Neden Amerika Savaş Aşığıdır!

Eski Amerikan Başkanı Jimmy Carter, Trump ile yaptığı bir görüşmede şunları söylemişti: “Amerika, dünyanın en savaşçı ülkesidir.”
Savaş ve askeri müdahaleden bahsedildiğinde, her zaman bir ülkenin adı önde gelir: Amerika. 248 yıllık tarihinin 232 yılında savaşlar içinde olan bir ülke. Yani, Amerika’nın tarihinin sadece %6’sı savaştan uzak geçmiştir.

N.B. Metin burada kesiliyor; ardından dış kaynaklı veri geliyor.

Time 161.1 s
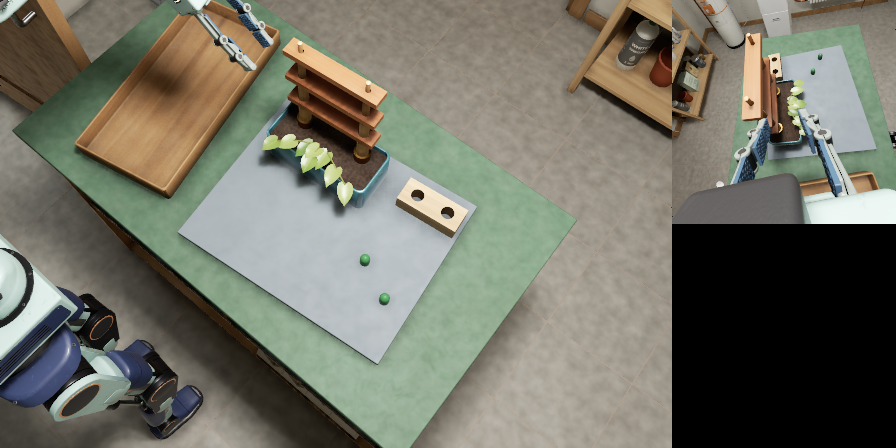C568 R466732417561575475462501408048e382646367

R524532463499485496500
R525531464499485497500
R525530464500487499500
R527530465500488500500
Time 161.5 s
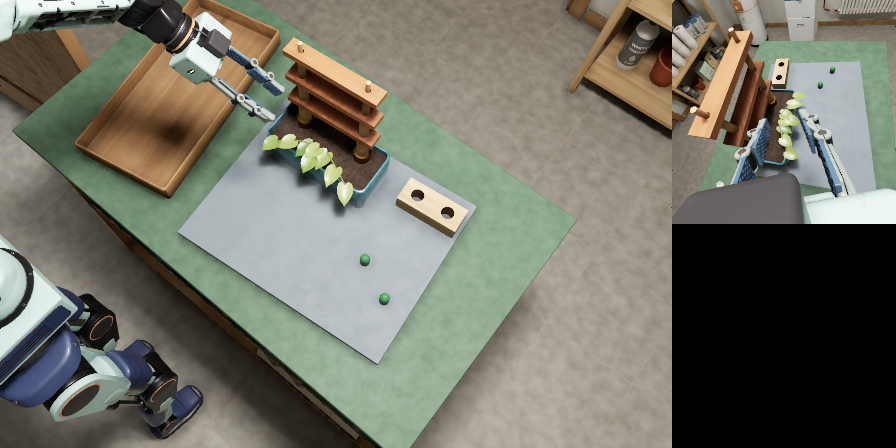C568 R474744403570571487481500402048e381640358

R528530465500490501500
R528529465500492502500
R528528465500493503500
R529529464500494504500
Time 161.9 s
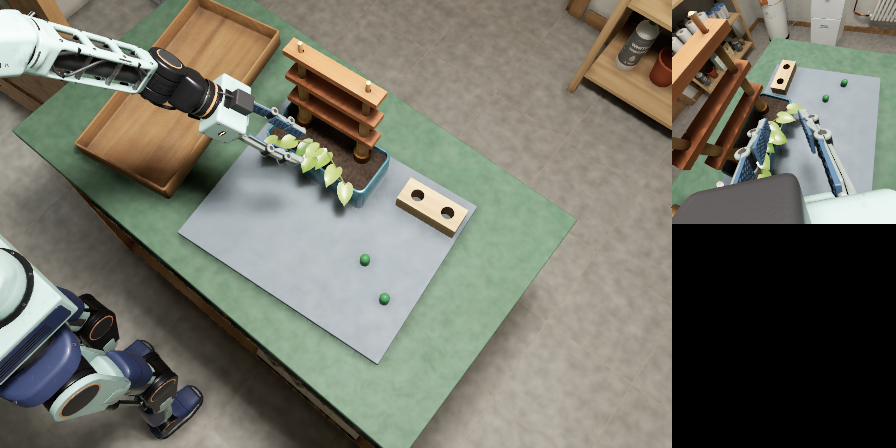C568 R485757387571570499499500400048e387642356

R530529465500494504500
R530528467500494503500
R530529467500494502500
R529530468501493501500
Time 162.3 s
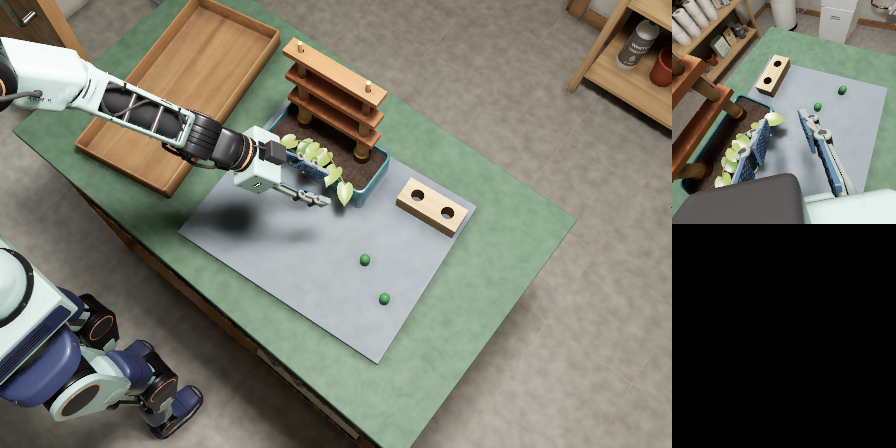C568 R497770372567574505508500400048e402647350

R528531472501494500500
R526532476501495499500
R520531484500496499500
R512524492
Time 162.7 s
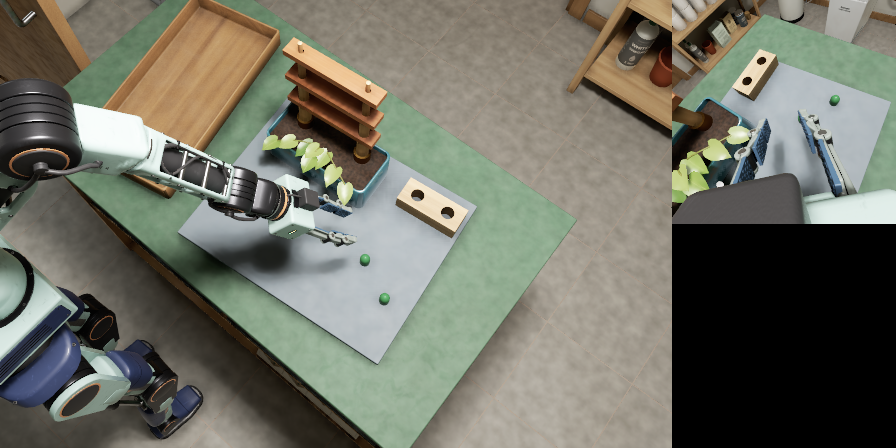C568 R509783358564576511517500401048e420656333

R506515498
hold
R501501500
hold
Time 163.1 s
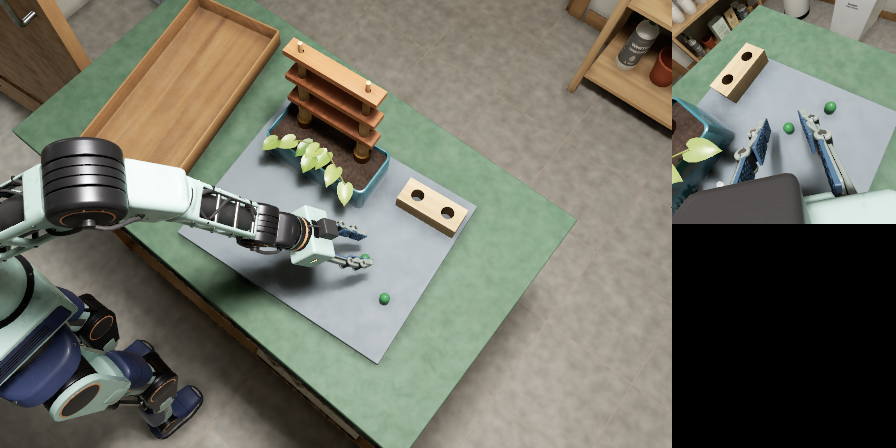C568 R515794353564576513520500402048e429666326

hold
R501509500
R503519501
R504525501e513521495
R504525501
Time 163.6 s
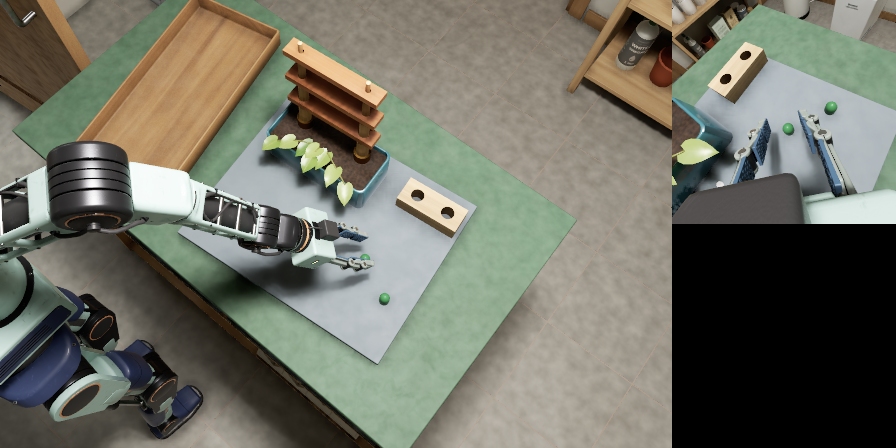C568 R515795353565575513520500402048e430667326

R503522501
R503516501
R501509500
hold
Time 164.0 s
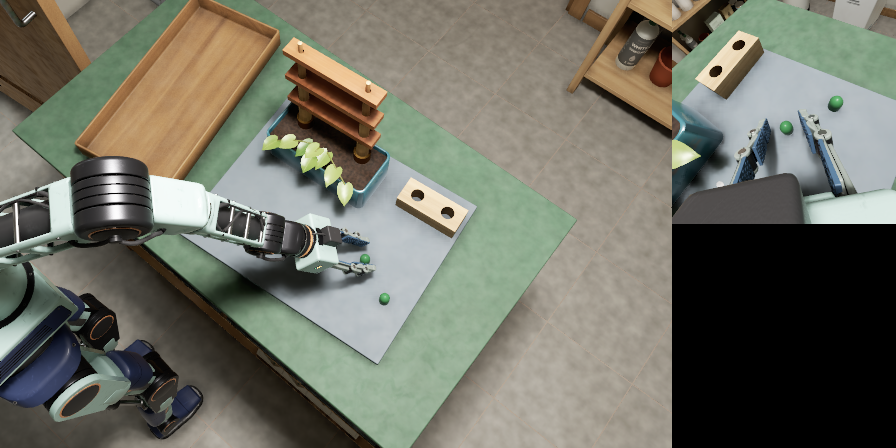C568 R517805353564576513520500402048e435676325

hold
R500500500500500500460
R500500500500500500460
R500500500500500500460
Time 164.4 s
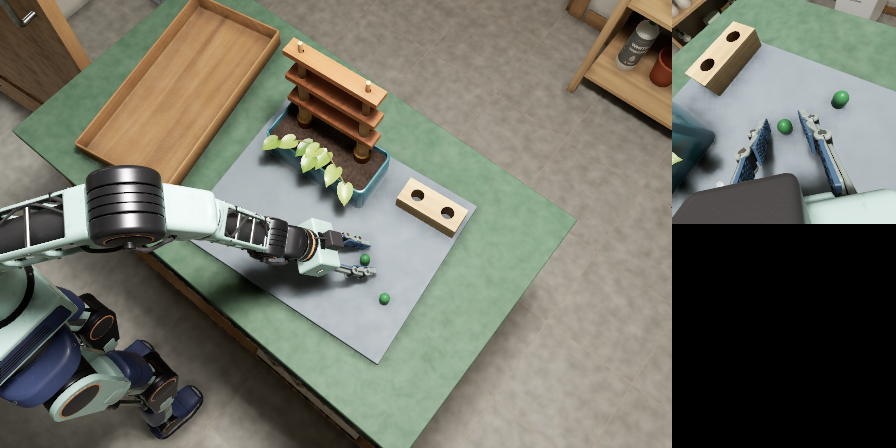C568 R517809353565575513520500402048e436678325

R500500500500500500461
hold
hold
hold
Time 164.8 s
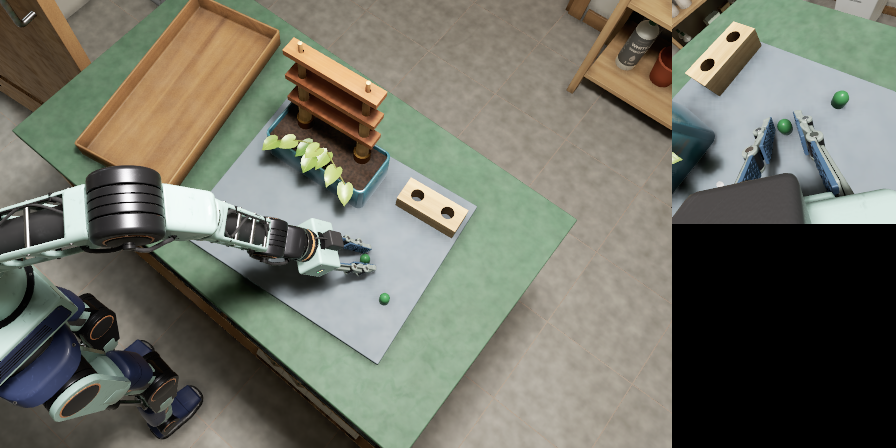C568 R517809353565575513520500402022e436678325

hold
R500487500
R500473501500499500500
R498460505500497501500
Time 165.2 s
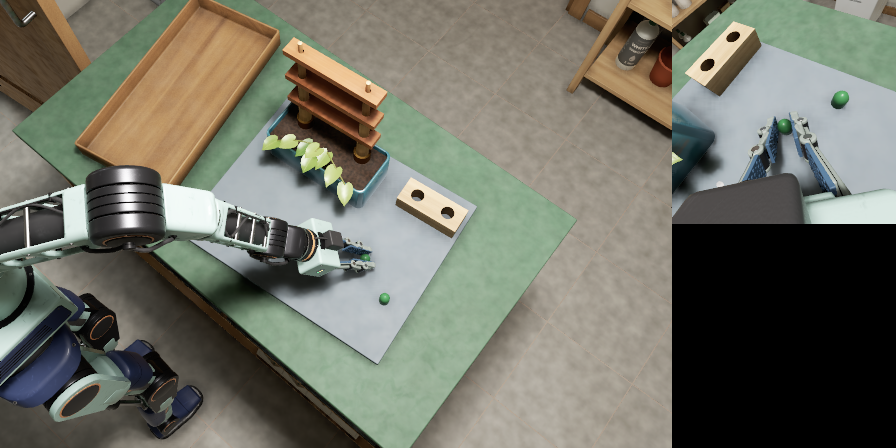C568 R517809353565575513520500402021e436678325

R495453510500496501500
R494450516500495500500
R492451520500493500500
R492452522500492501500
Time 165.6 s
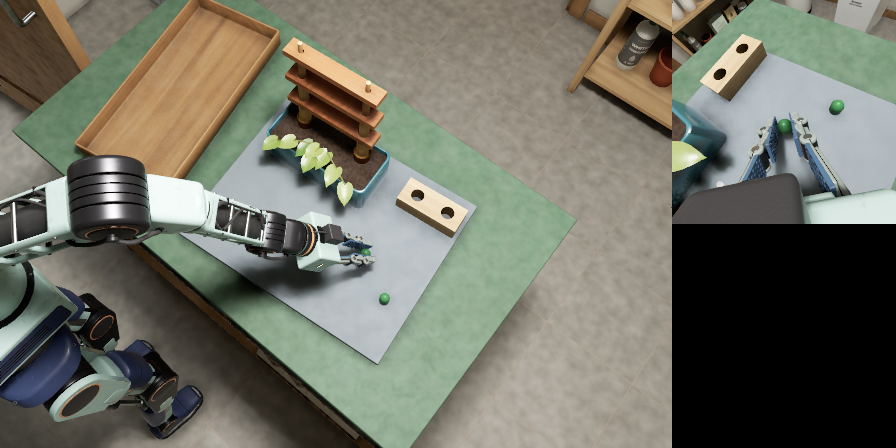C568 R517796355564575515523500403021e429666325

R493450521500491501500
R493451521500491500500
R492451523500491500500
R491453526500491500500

Ama neden? Neden bu ülke sürekli olarak doğrudan savaşlara, gizli darbeler ve uluslararası krizlere karışmaktadır? Bu sadece tarihi bir tesadüf mü, yoksa Amerika’nın varlığının yapısal ve doğasında mı var?
Amerika, bir “Savaş Bağımlısı”
PARS TODAY’e göre, bir zamanlar Çin Savunma Bakanlığı sözcüsü, Amerika’yı “savaş bağımlısı” olarak nitelendirip, bu ülkenin küresel güvenlik için en büyük tehdit olduğunu söylemişti. Tarihe bakarsak, belki de bu iddia o kadar da gerçek dışı değildir:
1775’teki Amerikan Bağımsızlık Savaşı’ndan bugüne kadar, Amerika sürekli olarak işgal, darbe ya da savaşlarla meşgul olmuştur:
Genişleme Savaşları: Meksika topraklarının ele geçirilmesi (1846-1848) ve Amerikan Yerlilerinin soykırımı (1811-1890).
Dünya Savaşları: Birinci Dünya Savaşı’na katılma (1917) ve İkinci Dünya Savaşı’nda Hiroşima ve Nagazaki’ye atom bombası atılması (1945).
Soğuk Savaş Dönemi: Kore, Vietnam müdahaleleri ve 1953 İran darbesi.
21. Yüzyıl ve Müslüman Toplumlarla Savaş: Afganistan ve Irak işgali, Libya savaşı, Yemen ve Somali’ye İHA saldırıları, ve son olarak Ukrayna savaşı.
Orta Savaşlar ve Darbeler: Amerika’nın yukarıdaki savaşlar sırasında diğer ülkelere yaptığı saldırılar, örneğin Kamboçya’ya, Latin Amerika’ya yapılan saldırılar.
Ama neden Amerika bu kadar çok savaşıyor?Amerika’nın savaş açmasının ekonomik bir nedeni vardır; güvenlik kaygısından değil, ekonomik kazanç sağlama, siyasi nüfuz genişletme ve silah satışı yapma amacını güder.
Amerika’nın Silah Endüstrisi bir ekonomik devdir:
Sadece 2023 yılında, bu ülkenin silah satışları 238 milyar dolar olmuştur.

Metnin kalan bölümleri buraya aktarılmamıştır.